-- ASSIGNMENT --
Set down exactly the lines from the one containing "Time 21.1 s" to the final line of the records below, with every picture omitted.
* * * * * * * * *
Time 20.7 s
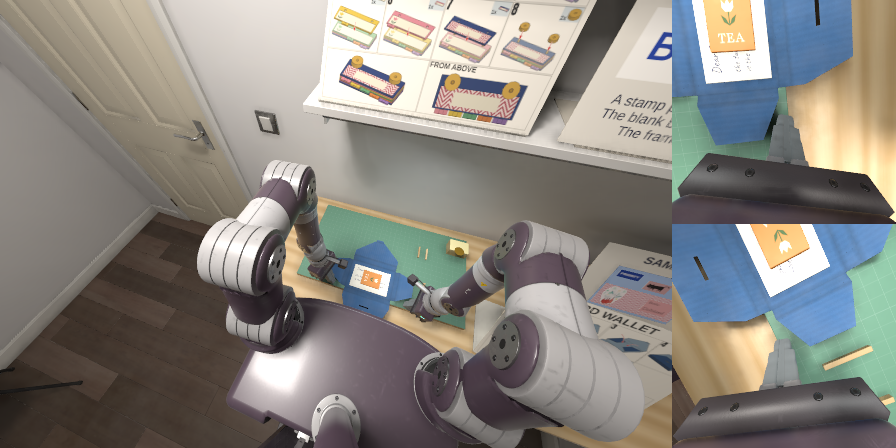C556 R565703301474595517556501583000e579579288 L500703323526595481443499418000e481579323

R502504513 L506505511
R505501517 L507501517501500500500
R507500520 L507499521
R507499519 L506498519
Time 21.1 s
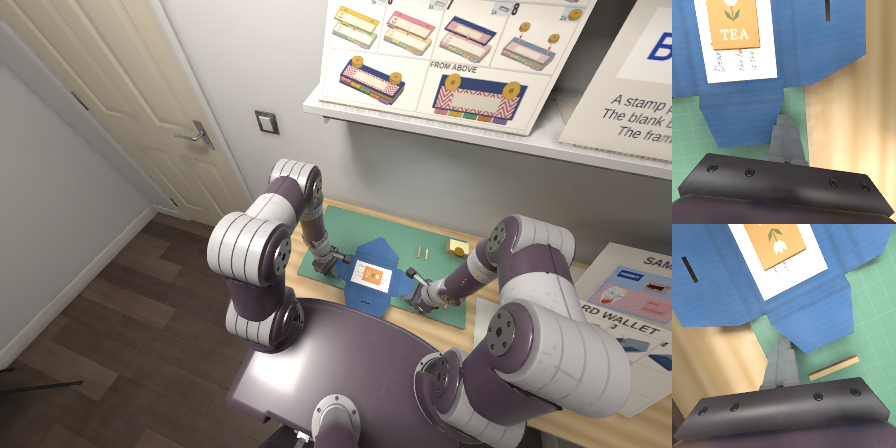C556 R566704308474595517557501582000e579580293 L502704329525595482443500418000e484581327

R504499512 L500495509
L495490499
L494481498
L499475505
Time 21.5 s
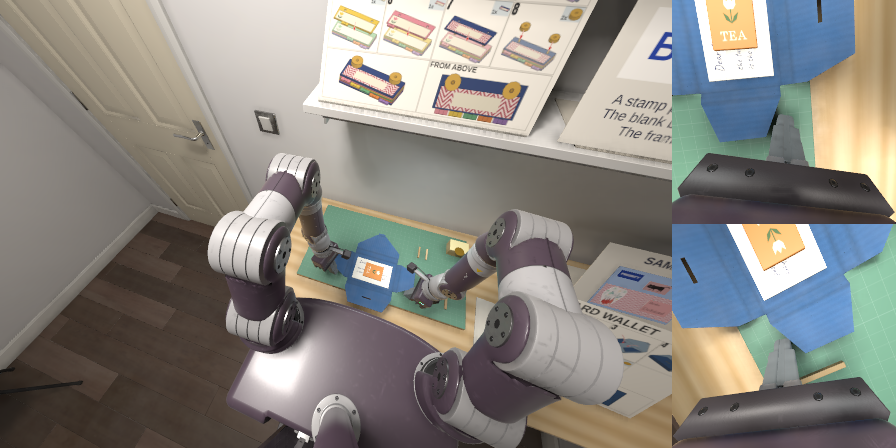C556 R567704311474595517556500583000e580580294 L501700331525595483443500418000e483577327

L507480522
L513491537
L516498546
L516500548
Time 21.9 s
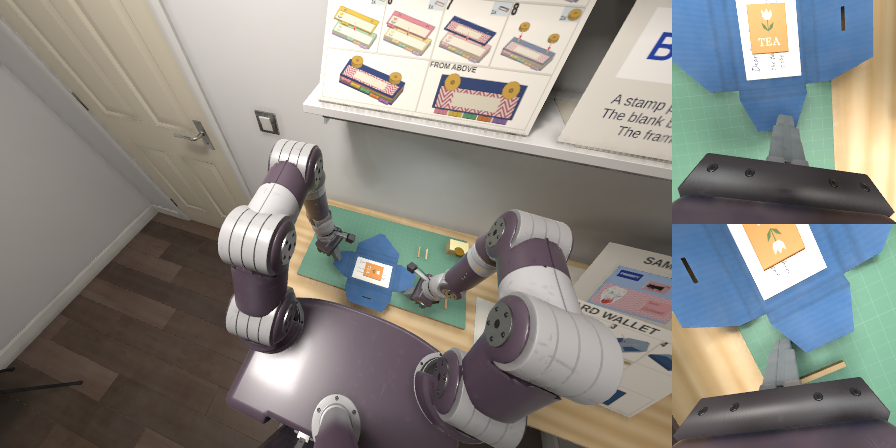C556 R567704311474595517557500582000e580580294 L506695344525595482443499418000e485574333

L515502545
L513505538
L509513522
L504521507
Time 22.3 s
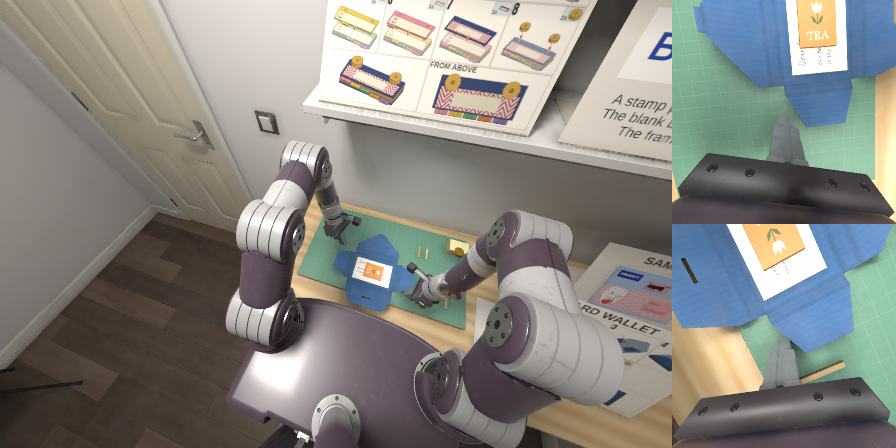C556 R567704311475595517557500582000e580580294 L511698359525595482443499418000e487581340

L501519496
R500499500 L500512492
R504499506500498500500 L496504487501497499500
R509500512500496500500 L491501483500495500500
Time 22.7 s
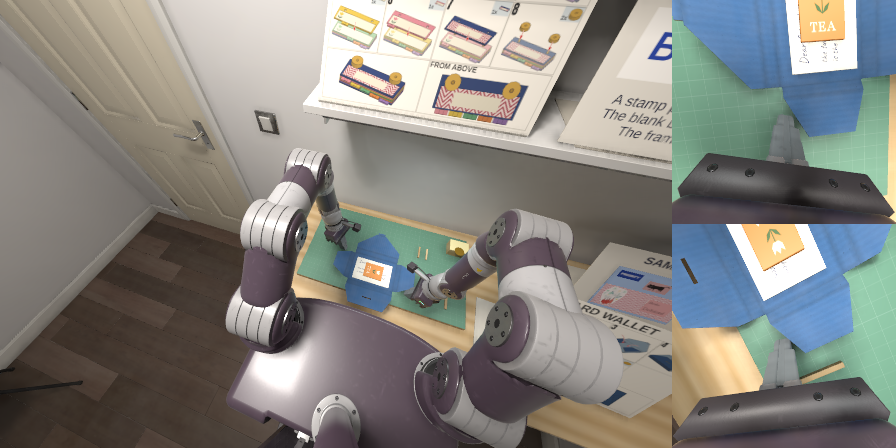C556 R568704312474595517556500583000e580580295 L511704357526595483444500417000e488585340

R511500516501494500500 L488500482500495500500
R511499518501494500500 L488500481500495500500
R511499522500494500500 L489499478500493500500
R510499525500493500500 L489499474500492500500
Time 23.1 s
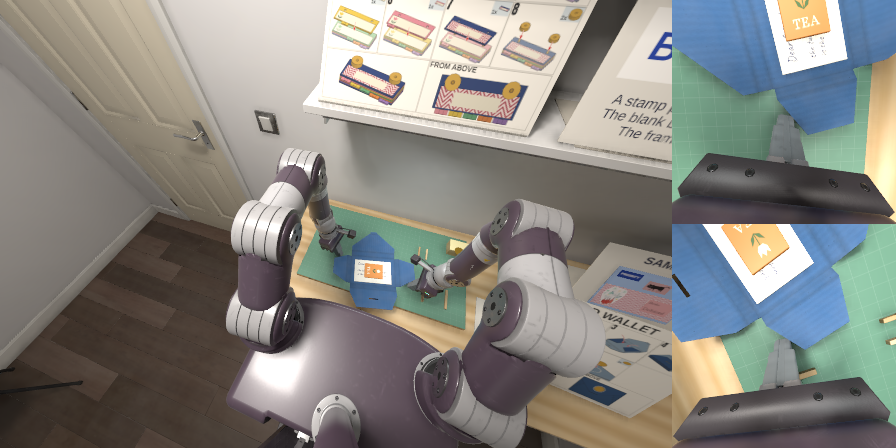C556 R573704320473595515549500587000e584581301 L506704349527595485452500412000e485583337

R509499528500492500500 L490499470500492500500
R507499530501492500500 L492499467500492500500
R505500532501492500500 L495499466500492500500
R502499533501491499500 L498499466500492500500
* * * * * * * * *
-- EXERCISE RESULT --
Time 21.1 s
C556 R566704308474595517557501582000e579580293 L502704329525595482443500418000e484581327

R504499512 L500495509
L495490499
L494481498
L499475505
Time 21.5 s
C556 R567704311474595517556500583000e580580294 L501700331525595483443500418000e483577327

L507480522
L513491537
L516498546
L516500548
Time 21.9 s
C556 R567704311474595517557500582000e580580294 L506695344525595482443499418000e485574333

L515502545
L513505538
L509513522
L504521507
Time 22.3 s
C556 R567704311475595517557500582000e580580294 L511698359525595482443499418000e487581340

L501519496
R500499500 L500512492
R504499506500498500500 L496504487501497499500
R509500512500496500500 L491501483500495500500
Time 22.7 s
C556 R568704312474595517556500583000e580580295 L511704357526595483444500417000e488585340

R511500516501494500500 L488500482500495500500
R511499518501494500500 L488500481500495500500
R511499522500494500500 L489499478500493500500
R510499525500493500500 L489499474500492500500
Time 23.1 s
C556 R573704320473595515549500587000e584581301 L506704349527595485452500412000e485583337

R509499528500492500500 L490499470500492500500
R507499530501492500500 L492499467500492500500
R505500532501492500500 L495499466500492500500
R502499533501491499500 L498499466500492500500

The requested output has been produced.